Aufmerksam las er den Rapport durch. Nichts spektakuläres, aber auch nicht ruhig. Die Nachtwache hatte in Loraka einiges zu tun. In einer Hafenstadt brodelte es immer, auch wenn sie durch eine Armee besetzt war. Viele betrunkene Matrosen auf Landgang, Taschendiebe, Falschspiel, Schlägereien, Raub und ab und an Totschlag, waren nicht unüblich.

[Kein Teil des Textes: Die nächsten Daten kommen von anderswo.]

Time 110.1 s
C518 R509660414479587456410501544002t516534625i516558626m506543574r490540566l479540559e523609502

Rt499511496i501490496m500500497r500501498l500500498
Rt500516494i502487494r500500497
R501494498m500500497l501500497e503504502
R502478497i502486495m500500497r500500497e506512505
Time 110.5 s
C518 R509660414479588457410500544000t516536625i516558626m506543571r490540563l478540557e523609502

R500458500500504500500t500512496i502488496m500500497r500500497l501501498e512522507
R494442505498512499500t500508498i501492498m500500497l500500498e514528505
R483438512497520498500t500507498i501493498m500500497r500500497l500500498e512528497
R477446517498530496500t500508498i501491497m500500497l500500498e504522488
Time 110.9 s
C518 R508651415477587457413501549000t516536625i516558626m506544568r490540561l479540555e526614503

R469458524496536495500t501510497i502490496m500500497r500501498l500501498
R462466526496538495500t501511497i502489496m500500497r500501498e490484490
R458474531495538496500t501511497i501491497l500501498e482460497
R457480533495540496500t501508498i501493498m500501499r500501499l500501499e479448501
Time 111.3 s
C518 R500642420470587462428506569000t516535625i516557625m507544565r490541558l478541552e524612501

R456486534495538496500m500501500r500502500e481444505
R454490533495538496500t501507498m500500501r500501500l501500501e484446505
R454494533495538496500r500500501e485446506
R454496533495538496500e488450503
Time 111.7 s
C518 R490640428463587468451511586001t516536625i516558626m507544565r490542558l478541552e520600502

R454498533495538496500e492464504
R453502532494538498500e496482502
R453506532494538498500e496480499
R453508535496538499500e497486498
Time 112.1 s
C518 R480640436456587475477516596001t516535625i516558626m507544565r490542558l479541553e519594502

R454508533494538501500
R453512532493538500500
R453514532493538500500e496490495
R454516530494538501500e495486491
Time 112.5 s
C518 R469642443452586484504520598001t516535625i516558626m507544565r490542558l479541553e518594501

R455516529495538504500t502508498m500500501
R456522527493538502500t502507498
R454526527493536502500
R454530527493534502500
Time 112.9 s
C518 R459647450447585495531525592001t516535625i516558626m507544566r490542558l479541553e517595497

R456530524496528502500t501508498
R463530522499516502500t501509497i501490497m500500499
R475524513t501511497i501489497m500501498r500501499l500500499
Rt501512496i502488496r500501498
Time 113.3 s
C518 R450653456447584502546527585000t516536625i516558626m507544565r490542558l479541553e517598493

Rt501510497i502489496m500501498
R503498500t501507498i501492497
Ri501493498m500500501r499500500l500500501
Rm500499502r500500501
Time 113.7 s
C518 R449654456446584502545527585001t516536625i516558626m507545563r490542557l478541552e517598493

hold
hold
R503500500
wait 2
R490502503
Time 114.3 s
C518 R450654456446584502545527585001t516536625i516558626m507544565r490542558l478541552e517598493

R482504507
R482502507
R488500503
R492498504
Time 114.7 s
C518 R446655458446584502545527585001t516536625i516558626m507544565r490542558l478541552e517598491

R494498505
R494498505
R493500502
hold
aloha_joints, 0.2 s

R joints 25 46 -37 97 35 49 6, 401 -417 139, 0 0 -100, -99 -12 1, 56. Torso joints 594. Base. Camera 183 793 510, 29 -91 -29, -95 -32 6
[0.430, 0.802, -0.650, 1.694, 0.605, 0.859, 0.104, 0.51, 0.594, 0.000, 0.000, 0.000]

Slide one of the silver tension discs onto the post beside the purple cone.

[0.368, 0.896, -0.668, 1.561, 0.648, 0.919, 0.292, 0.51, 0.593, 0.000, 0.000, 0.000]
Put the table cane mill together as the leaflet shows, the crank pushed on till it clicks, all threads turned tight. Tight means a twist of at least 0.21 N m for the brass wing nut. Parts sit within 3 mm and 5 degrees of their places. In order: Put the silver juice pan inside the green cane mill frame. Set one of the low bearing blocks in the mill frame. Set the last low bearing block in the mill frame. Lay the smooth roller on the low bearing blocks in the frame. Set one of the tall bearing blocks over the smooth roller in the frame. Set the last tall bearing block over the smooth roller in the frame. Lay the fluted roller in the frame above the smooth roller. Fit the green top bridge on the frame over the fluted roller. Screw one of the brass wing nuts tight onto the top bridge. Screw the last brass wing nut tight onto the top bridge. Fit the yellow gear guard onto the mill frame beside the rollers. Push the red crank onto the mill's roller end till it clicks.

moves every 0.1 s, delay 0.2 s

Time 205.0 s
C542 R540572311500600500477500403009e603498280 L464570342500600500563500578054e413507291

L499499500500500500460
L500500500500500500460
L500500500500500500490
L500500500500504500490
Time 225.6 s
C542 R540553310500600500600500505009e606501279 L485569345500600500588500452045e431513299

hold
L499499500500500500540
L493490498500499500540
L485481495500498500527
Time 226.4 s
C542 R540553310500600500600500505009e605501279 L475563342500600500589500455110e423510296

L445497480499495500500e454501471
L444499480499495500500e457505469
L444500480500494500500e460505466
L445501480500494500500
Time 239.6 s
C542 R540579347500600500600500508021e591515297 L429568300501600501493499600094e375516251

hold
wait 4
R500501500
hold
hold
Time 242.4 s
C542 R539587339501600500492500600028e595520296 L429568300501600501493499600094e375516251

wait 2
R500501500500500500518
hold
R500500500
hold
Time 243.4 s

Nachdem er sich den administrativen Arbeiten gewidmet hatte, begab er sich ins Wachhaus. Die Soldaten die gerade nichts zu tun hatten putzten und scheuerten ihre Waffen und Rüstungen. Prüfend schritt er die Reihe ab und schaute zu. Alle waren klug genug in seiner Anwesenheit nicht zu Murren, doch Gualterio konnte sich vorstellen das es anderes klang wenn er den Raum verlassen hatte. Das Wachhaus hatte sogar eine kleine Waffenkammer. Er entdeckte dort, hinter einem verbeulten Schild in der Ecke, ein langes Schwert. Ihm war das Alter anzusehen, aber es war immer noch guter Stahl, es war leicht und es war gut ausbalanciert. Malateste setzte sich mit einem Wetztstein hin und schärfte das Schwert bis er prüfend mit der Fingerspitze über die Schneide strich und zufrieden brummte. Danach liess er das Schwert in seinem Juwelengepäck verschwinden.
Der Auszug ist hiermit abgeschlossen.